The implicit policy of maintaining relatively stable acceptance rates at top AI conferences, despite exponentially growing submissions, introduces a critical structural vulnerability. This position paper characterizes a new systemic threat we term Agentic Denominator Gaming, in which a malicious actor deploys AI agents to generate and submit a large volume of superficially plausible but low-quality papers.
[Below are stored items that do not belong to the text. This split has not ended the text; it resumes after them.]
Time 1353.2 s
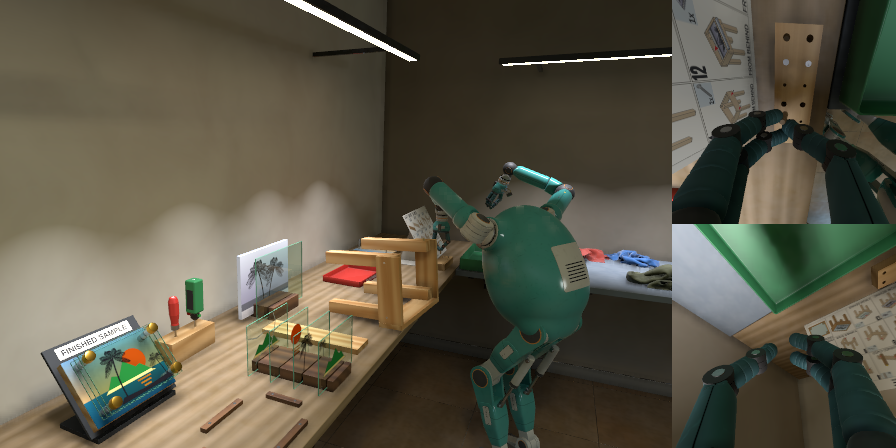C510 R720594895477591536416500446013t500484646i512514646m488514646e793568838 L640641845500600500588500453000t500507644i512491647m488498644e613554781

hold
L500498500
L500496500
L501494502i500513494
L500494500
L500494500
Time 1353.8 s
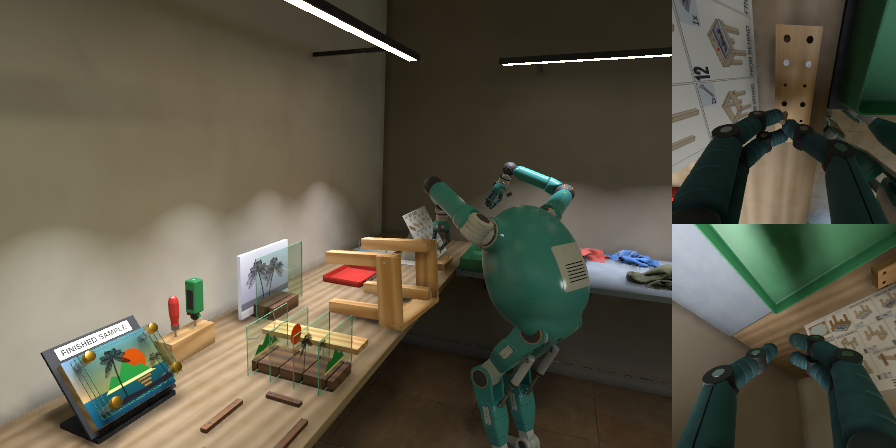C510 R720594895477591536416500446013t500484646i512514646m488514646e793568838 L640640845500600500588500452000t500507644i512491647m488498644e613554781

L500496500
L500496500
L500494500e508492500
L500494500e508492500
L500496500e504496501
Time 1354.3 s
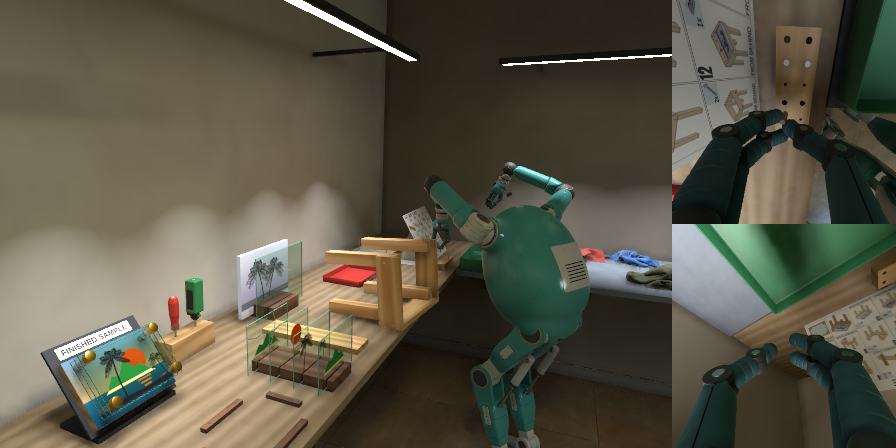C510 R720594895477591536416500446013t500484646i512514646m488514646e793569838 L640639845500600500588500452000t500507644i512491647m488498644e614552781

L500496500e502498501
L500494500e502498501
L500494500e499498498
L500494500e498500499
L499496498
Crucially, their objective is not the acceptance of low-quality papers, but rather to inflate the submission denominator and overwhelm reviewing capacity. Under a relatively stable acceptance rate, this dilution can systematically increase the publication probability of a small, targeted set of legitimate papers. We analyze the practical feasibility of this threat and its broader consequences, including intensified reviewer burnout, degraded review quality, and the emergence of industrialized automated agent mills. Finally, we propose and evaluate a range of mitigation strategies, and argue that durable protection will require system-level policy and incentive reforms, rather than relying primarily on technical detection alone.